L’unico rappresentante della polizia, a nostra conoscenza, che abbiamo visto
schierarsi con i gilet gialli e combattere al loro fianco, un gendarme, non ha
più futuro in questa professione. Nel 2016, ai poliziotti arrabbiati che hanno
marciato sulla scia delle proteste antisindacali, non avevamo altro da dire
loro se non questo: non siate più bastardi.
O più
precisamente, non essere più bastardi di poliziotti. Perché è ora di
ammetterlo: non abbiamo nulla, in linea di principio, contro i bastardi. Anche
noi siamo preoccupati per i nostri ruoli sociali, assumendo di essere un padre,
un artista, uno spazzino per la società, ma molto più contro di essa. Piuttosto
che rivendicare una purezza irrintracciabile, di fronte ai poliziotti, la
nostra strategia deve essere questa: essere più bastardi di loro. Sapendo
giocare su tutti i fronti. Ciò significa, ad esempio, non rifiutarsi di
combattere sulla base delle garanzie legali, quando non le rispettano, pur non
chiudendosi nel legalismo. Sapendo sostenere, davanti a loro, dove fa loro
male: il disonore di aver scelto una professione del genere. Ti senti
disprezzato? Ma è perché sei spregevole! Nonostante i tuoi salari molto più
alti di quelli degli operai, e le incessanti lusinghe dei tuoi capi (che però
ti disprezzano quanto noi e tu lo sai), la tua condizione è dura? Bene,
lavoreremo per renderla ancora più dolorosa, come lavoreremo per rendere la
diserzione sempre più desiderabile.
Dopo il movimento
di George Floyd, negli Stati Uniti è sorto intero il problema su cosa fare con
la polizia. Abolirla per i più radicali, ridurne i finanziamenti per i più
timidi, riformarla per i repubblicani francesi. Ma questi dibattiti ideologici
e incombenti sembrano soprattutto favorevoli a produrre e legittimare ipotesi
astruse. Ricordiamo che in Francia l’unico movimento di massa che ha preso sul
serio la questione della polizia è stato quello dei gilet gialli, che a priori
non aveva nulla contro la polizia in quanto tale, anzi. Ma affrontandola,
scoprendo la bassezza e la crudeltà dietro le sue azioni, i Gilet sono passati
rapidamente da “La polizia con noi” a “Tutti detestano la polizia”. Perché
nello slancio del loro movimento, non volevano più essere sorvegliati.
Mettere fine alla
polizia significa trovare i mezzi per destituirla e rimuoverla non è picchiarla
con la forza o abolirla in astratto, è renderla inoperante.
Risolvere il
problema della polizia è trovare una via d’uscita in mezzo alla sua
onnipresenza. Ciò implica poterla respingere, eludere, disperdere e
disorientare le sue forze come hanno fatto le migliaia di rotonde affollate,
per rendere la sua esistenza ancora più insostenibile e vergognosa di quanto
non sia mai stata. Far esistere i legami e i mondi all’interno dei quali non
avrà mai più il suo posto.
NOTE
[1] Si
tratta del 93, cioè il dipartimento Seine-Saint-Denis, ossia la banlieue di
Parigi categorizzata dai media e dall’opinione dominante anche fra sociologi
ecc. come la “peggiore”, quella che “pone più problemi” di ordine pubblico ecc.

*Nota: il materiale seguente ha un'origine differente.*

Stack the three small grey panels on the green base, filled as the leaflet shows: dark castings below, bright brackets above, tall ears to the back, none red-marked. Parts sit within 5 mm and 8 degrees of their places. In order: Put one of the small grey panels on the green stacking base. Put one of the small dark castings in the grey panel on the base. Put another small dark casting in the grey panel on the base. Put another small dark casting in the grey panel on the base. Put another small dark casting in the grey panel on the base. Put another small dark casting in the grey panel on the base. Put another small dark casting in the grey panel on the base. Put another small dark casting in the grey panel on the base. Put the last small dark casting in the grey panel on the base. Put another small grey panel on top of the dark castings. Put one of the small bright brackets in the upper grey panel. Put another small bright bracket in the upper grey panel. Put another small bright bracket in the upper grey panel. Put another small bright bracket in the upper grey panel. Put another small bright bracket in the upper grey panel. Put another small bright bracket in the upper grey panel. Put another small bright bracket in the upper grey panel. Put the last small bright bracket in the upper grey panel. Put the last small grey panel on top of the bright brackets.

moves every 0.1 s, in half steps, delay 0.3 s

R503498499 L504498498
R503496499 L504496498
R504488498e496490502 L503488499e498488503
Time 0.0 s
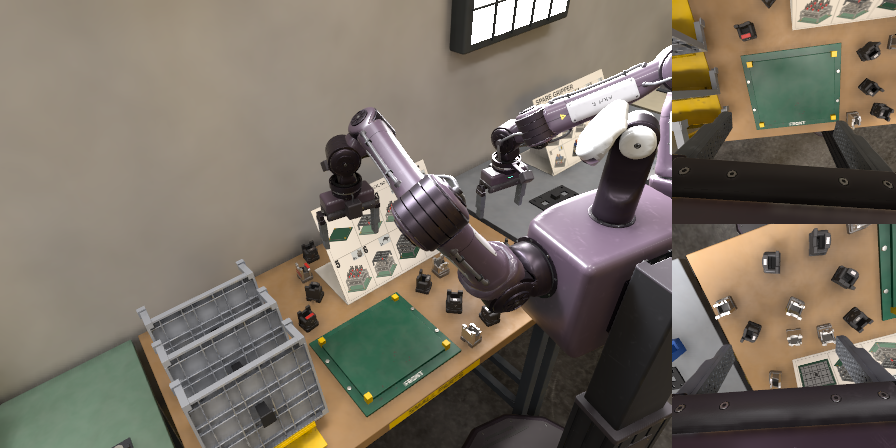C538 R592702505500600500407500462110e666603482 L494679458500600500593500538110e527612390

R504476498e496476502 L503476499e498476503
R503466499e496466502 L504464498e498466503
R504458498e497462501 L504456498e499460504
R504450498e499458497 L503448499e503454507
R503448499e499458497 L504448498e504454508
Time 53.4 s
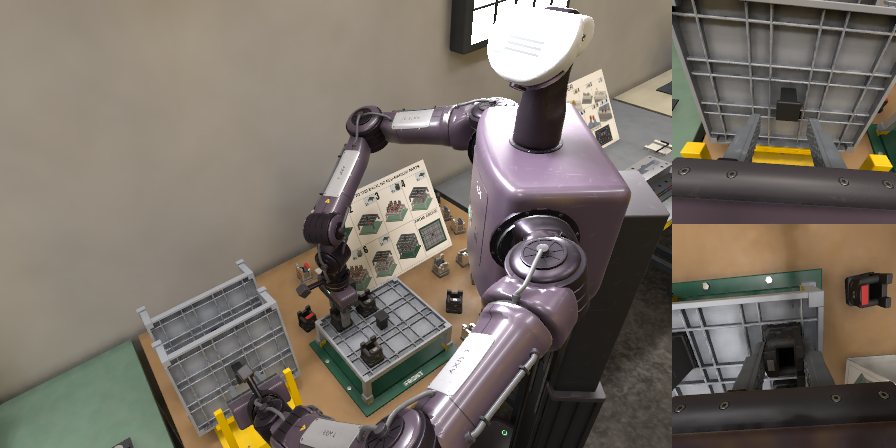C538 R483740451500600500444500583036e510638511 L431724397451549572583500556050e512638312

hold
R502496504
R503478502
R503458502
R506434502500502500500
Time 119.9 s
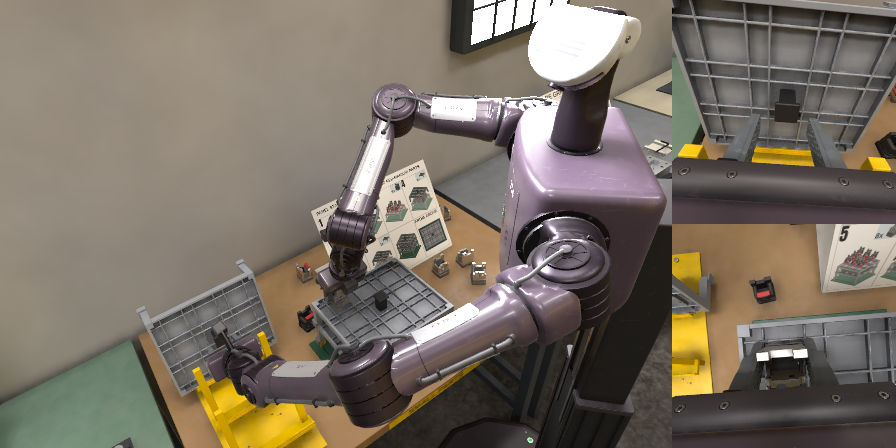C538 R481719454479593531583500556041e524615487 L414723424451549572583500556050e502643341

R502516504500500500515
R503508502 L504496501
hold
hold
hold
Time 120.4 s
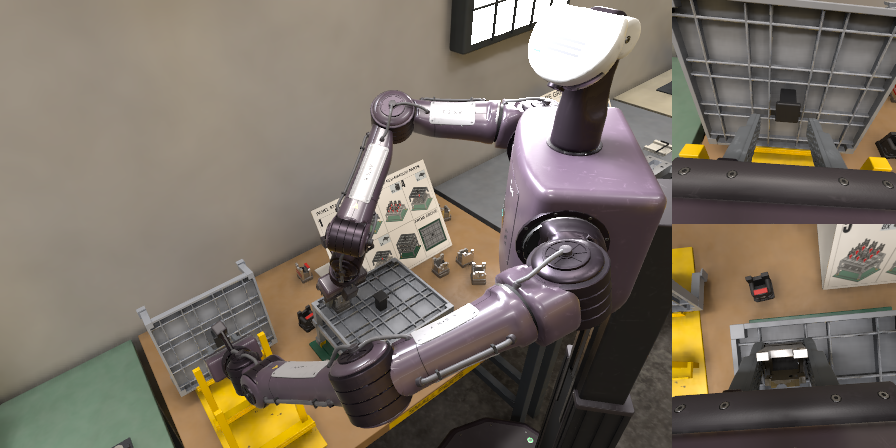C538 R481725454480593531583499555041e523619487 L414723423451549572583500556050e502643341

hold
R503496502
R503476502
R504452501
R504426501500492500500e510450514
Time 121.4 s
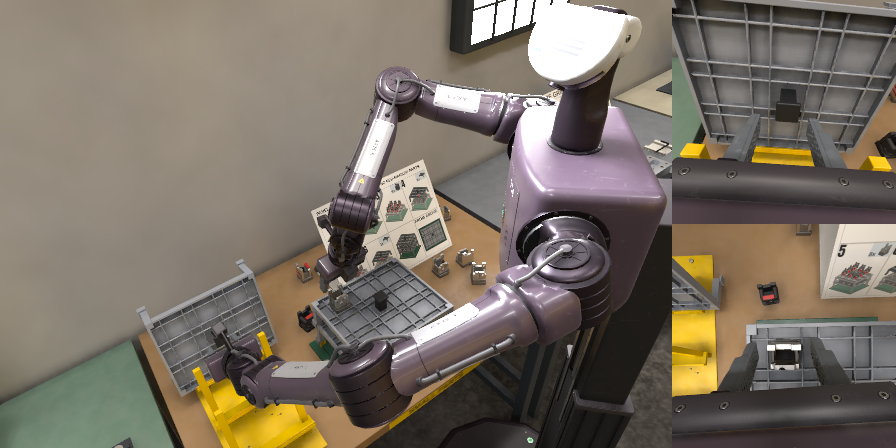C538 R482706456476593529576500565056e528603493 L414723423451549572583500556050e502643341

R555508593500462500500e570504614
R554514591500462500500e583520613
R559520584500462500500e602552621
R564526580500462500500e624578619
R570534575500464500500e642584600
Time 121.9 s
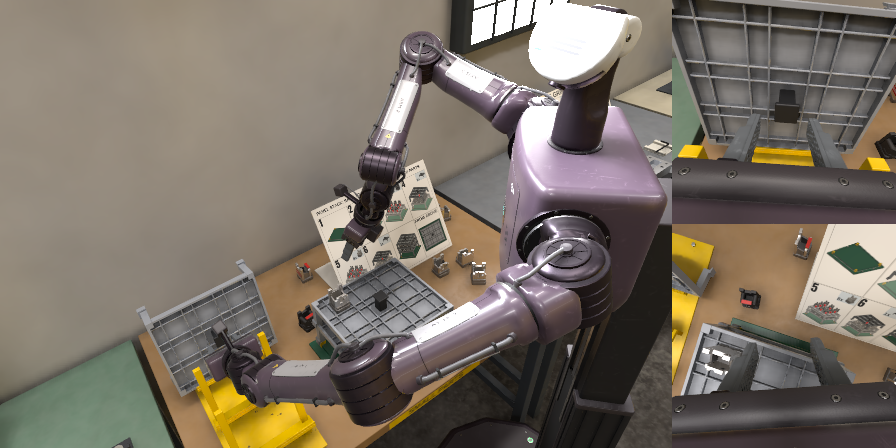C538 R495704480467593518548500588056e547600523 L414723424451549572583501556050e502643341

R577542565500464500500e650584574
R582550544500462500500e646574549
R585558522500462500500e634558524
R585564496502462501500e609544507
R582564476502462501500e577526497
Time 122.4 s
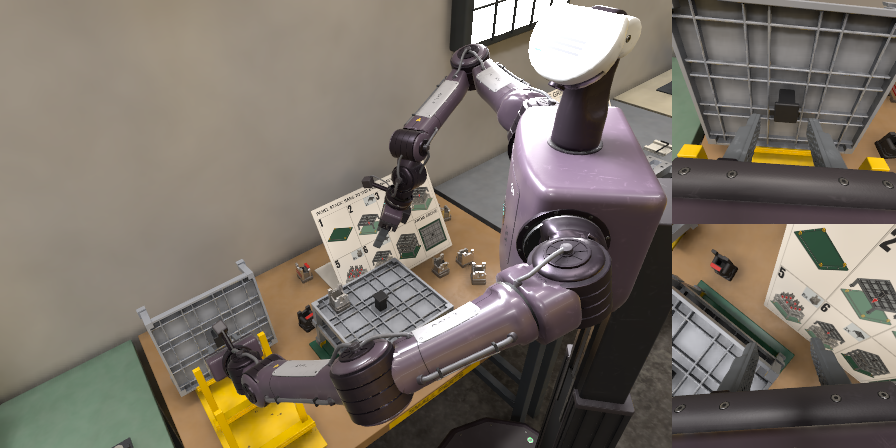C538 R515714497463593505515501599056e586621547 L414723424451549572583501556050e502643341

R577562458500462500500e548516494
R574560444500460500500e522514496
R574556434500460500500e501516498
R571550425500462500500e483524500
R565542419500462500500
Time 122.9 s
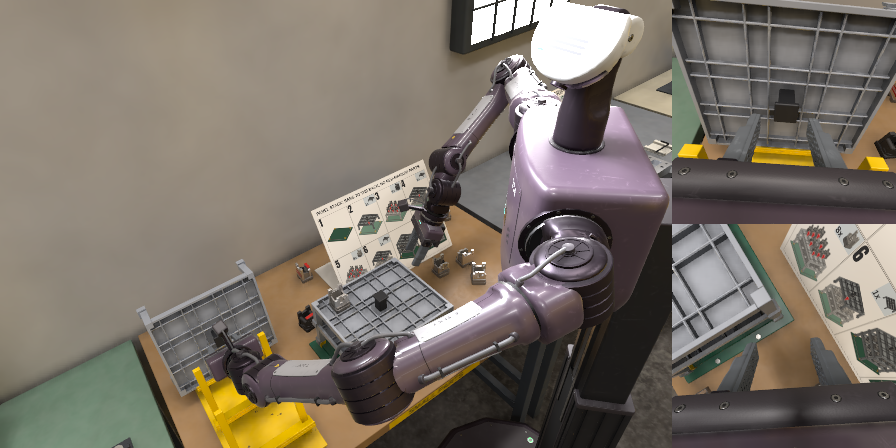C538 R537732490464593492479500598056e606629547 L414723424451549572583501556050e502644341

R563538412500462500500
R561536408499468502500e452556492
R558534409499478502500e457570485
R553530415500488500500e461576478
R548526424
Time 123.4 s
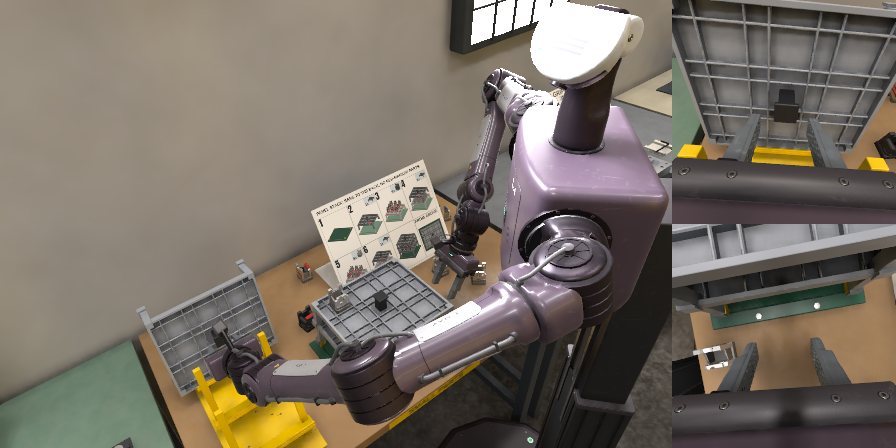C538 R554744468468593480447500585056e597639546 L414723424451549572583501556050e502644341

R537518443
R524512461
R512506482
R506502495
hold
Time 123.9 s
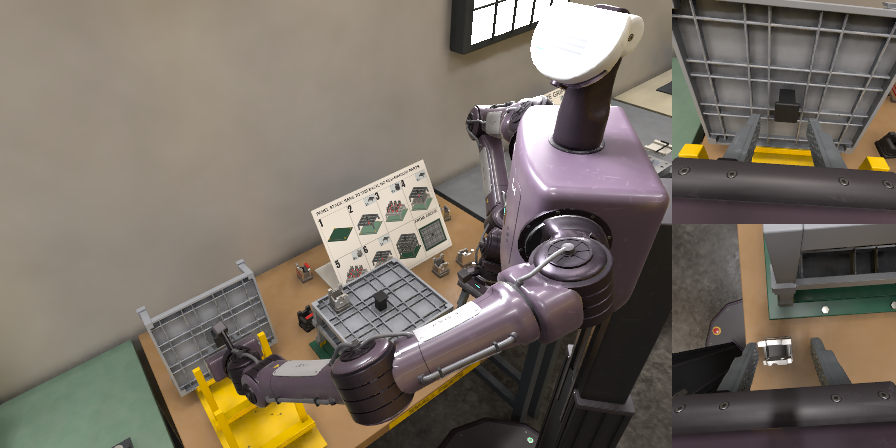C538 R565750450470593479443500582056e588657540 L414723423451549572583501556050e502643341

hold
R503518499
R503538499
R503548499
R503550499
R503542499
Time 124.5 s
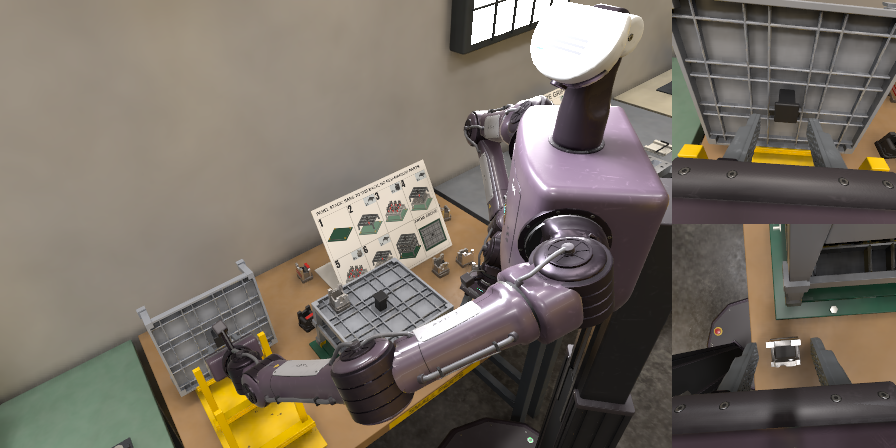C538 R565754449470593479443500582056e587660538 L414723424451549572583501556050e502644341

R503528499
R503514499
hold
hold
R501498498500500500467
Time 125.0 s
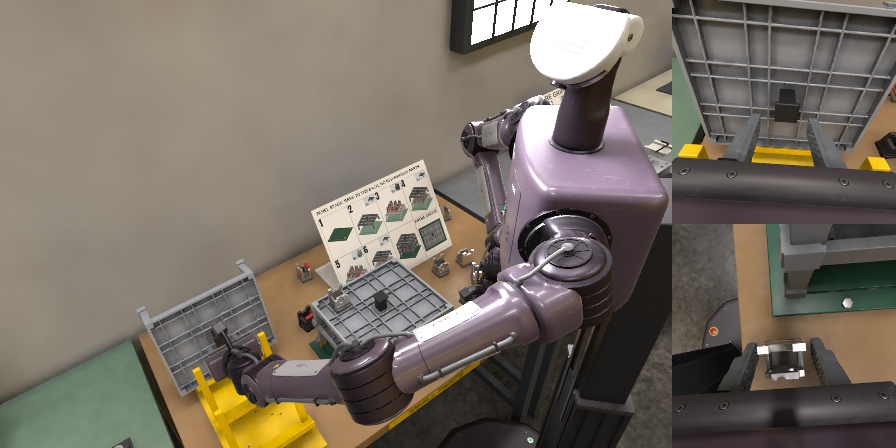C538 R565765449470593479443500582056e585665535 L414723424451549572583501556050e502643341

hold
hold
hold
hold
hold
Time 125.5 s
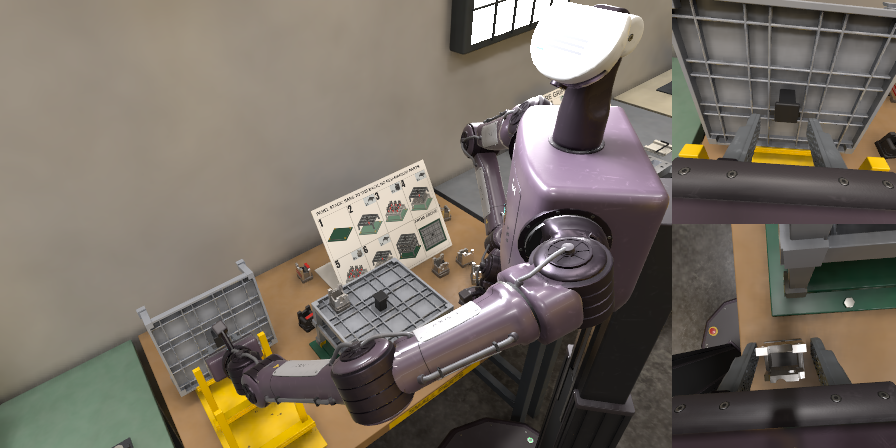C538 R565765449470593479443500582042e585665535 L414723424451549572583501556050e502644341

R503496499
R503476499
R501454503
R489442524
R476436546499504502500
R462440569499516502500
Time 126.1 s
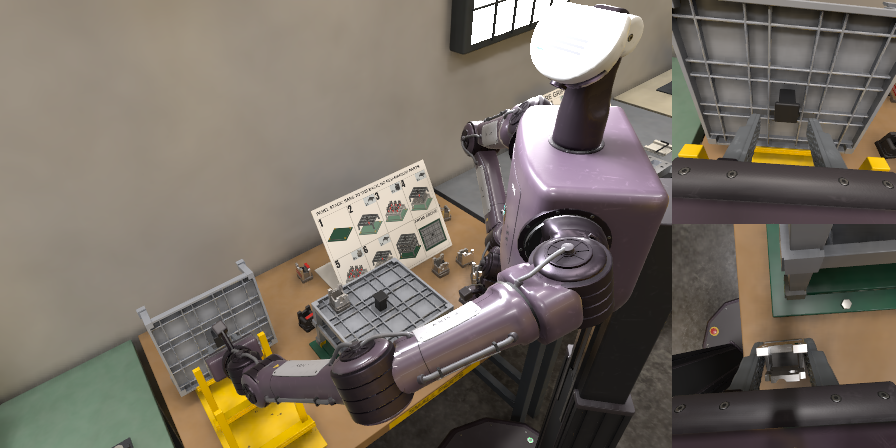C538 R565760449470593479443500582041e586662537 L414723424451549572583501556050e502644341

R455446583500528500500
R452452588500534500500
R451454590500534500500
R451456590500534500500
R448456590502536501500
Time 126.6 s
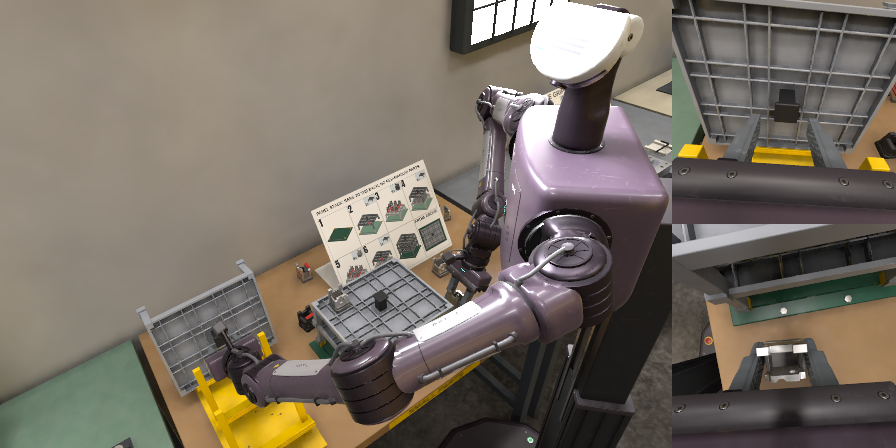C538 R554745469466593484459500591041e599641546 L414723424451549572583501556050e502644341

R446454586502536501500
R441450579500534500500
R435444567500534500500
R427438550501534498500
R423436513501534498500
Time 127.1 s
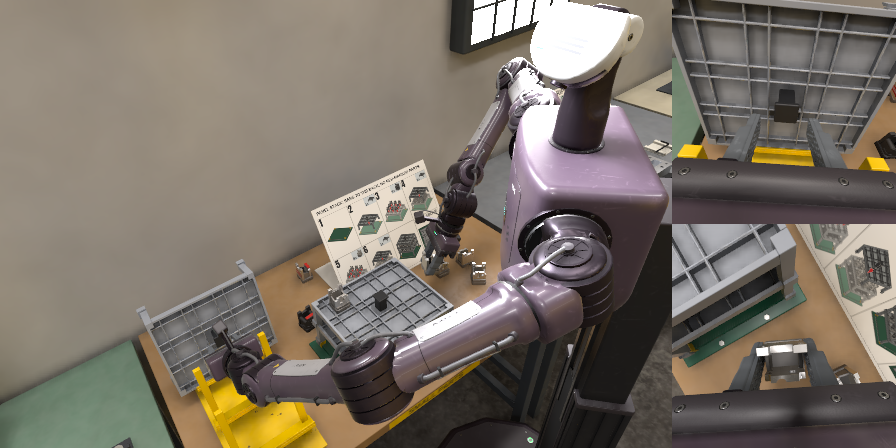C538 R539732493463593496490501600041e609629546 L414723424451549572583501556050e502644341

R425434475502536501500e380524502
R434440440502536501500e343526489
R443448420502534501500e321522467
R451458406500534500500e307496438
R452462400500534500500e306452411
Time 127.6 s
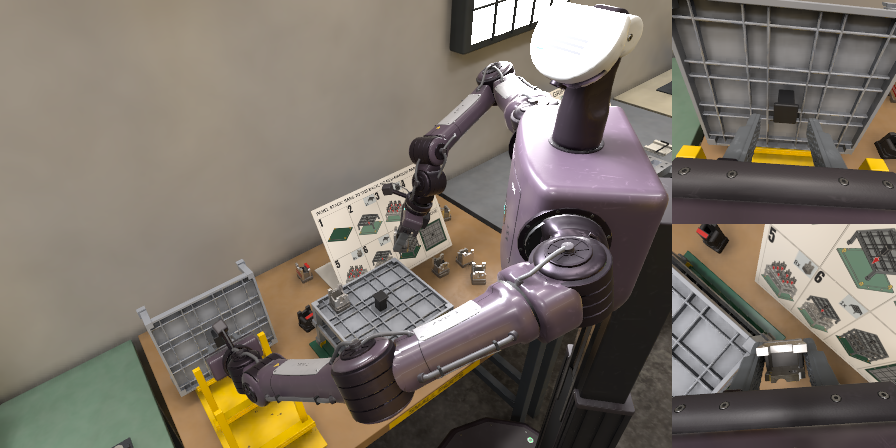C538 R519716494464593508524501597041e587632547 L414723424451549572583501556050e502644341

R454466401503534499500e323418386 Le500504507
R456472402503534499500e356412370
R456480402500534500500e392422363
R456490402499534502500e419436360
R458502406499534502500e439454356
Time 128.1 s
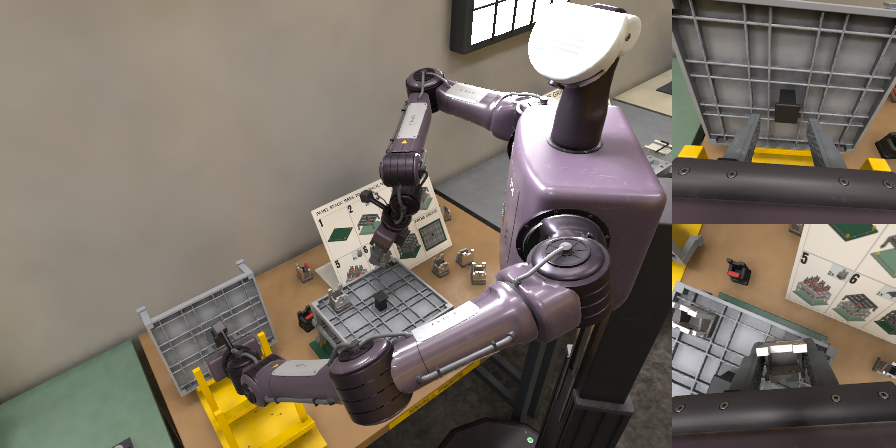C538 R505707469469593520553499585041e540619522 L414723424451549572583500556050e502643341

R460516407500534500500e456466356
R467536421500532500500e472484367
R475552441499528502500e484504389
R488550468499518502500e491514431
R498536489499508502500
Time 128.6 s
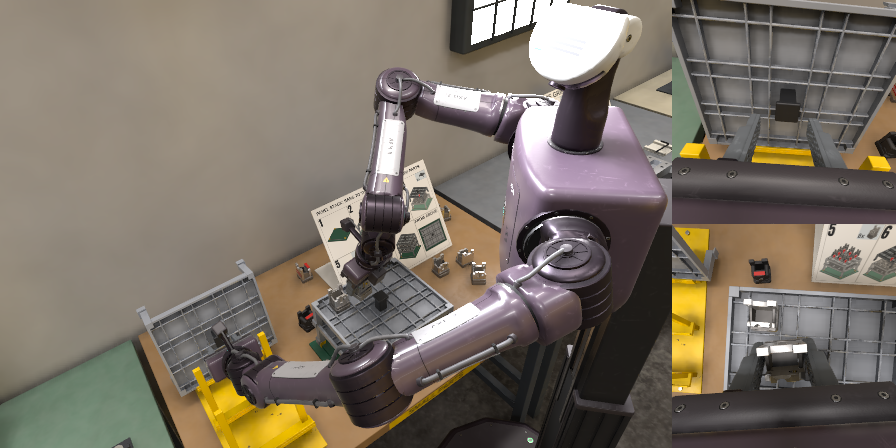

Di fatto è una delle banlieue le più razzializzate e criminalizzate di Francia.
Vedi: https://www.cairn.info/journal-herodote-2016-3-page-55.htm; https://www.cairn.info/revue-herodote-2016-3-page-99.htm; https://www.nouvelobs.com/rue89/rue89-nos-vies-connectees/20150130.RUE7659/pourquoi-toujours-le-9-3.html.
[2] Animatore
di 24 anni ucciso durante la carica della polizia ritrovato, in avanzato stato
di decomposizione, nella Loira un mese dopo la scomparsa. Del ragazzo si erano
perse le tracce dopo la brutale carica della polizia alla Festa della
Musica: https://www.agi.it/estero/ragazzo_morto_francia_carica_polizia-5939537/news/2019-07-30/.
Il GIGN, Groupe d’intervention de la Gendarmerie nationale (GIGN)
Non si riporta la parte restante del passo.